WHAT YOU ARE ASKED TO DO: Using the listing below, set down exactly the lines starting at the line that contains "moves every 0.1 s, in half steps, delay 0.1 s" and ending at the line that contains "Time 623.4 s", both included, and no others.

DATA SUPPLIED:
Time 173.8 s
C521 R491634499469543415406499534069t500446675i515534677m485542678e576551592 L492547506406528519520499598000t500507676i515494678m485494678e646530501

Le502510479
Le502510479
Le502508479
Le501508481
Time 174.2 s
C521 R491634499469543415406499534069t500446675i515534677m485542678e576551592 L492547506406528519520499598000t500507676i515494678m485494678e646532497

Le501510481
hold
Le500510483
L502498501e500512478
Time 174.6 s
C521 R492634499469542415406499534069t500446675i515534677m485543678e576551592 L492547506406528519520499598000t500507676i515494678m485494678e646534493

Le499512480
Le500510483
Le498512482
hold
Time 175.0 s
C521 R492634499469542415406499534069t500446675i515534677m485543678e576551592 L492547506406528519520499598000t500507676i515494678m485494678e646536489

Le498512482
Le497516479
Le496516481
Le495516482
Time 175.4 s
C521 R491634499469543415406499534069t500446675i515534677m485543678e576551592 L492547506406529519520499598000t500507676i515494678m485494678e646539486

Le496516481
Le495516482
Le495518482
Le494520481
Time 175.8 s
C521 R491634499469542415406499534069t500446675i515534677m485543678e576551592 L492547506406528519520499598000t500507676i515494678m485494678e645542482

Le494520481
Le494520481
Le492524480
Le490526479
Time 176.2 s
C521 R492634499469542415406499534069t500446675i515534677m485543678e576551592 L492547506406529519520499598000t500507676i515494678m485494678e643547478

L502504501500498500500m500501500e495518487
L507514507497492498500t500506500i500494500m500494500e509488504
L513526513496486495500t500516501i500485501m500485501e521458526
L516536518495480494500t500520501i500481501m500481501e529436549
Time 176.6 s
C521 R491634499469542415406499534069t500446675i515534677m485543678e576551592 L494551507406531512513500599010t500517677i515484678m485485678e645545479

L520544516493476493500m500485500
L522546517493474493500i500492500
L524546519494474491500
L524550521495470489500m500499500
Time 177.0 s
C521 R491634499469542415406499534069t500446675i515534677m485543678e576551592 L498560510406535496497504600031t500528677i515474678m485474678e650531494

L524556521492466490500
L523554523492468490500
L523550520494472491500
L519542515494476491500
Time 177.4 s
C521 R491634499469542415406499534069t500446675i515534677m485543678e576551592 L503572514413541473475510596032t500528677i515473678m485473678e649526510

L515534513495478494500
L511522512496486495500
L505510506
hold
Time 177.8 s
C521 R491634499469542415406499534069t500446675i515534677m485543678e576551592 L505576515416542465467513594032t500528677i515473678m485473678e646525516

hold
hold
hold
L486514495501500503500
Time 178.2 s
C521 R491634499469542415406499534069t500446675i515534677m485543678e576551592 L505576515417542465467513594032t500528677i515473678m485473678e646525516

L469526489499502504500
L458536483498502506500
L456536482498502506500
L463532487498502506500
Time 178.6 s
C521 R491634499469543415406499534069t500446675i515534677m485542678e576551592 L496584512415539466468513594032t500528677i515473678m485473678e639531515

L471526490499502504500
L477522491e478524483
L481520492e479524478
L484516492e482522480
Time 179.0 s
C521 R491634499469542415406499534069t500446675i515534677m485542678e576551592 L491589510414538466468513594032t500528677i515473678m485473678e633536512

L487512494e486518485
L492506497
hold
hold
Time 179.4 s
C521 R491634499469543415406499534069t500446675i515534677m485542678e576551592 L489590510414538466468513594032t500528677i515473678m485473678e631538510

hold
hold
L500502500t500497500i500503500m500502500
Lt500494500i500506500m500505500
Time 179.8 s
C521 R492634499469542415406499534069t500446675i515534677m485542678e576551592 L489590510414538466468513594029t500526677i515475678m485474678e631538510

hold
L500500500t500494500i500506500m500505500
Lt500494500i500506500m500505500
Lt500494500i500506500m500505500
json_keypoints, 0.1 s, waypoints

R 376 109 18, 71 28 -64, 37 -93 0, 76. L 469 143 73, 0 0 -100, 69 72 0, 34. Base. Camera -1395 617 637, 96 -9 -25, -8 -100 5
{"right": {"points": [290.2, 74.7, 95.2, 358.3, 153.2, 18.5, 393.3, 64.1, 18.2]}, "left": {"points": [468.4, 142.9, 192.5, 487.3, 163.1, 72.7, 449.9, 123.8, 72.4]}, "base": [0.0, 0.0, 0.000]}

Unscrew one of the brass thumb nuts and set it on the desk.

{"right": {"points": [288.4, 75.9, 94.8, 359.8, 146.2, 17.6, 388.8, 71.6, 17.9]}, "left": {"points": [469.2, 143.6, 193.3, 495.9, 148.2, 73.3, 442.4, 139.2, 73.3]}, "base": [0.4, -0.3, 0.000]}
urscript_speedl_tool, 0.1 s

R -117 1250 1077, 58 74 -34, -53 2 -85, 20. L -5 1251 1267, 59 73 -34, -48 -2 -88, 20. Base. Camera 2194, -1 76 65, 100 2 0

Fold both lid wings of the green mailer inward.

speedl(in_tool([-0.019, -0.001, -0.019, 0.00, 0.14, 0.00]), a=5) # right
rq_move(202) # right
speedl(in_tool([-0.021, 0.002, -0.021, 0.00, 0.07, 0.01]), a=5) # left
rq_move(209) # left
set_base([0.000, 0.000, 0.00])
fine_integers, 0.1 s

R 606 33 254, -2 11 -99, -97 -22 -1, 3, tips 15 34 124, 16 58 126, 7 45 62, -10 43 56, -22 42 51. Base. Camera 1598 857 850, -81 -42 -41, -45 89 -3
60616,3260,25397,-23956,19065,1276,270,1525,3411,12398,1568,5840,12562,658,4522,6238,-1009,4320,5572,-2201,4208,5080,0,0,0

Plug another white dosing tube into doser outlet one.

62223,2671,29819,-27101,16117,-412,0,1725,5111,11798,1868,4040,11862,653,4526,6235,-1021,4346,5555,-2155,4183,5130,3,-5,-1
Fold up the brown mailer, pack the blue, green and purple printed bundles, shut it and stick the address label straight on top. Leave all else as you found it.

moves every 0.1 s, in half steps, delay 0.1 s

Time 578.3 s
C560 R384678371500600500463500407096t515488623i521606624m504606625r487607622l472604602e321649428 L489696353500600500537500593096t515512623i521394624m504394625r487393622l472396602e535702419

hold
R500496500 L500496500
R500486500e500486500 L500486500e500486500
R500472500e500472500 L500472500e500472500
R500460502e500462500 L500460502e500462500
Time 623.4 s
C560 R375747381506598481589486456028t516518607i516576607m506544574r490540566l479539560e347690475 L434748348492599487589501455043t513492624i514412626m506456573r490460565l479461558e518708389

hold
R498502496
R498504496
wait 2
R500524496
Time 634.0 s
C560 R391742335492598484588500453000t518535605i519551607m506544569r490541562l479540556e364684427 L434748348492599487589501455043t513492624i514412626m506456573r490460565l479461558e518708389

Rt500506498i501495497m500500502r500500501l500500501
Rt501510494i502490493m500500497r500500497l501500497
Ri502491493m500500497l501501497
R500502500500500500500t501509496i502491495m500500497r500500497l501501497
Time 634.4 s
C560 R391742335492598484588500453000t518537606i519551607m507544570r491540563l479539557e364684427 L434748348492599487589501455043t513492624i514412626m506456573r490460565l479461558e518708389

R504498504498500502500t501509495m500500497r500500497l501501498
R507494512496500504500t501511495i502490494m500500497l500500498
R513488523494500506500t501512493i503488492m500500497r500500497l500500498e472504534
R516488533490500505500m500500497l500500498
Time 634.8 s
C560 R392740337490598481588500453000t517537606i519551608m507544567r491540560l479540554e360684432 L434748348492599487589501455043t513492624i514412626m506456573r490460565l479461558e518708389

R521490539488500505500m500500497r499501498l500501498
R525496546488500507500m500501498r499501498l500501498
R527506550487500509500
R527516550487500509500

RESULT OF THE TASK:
moves every 0.1 s, in half steps, delay 0.1 s

Time 578.3 s
C560 R384678371500600500463500407096t515488623i521606624m504606625r487607622l472604602e321649428 L489696353500600500537500593096t515512623i521394624m504394625r487393622l472396602e535702419

hold
R500496500 L500496500
R500486500e500486500 L500486500e500486500
R500472500e500472500 L500472500e500472500
R500460502e500462500 L500460502e500462500
Time 623.4 s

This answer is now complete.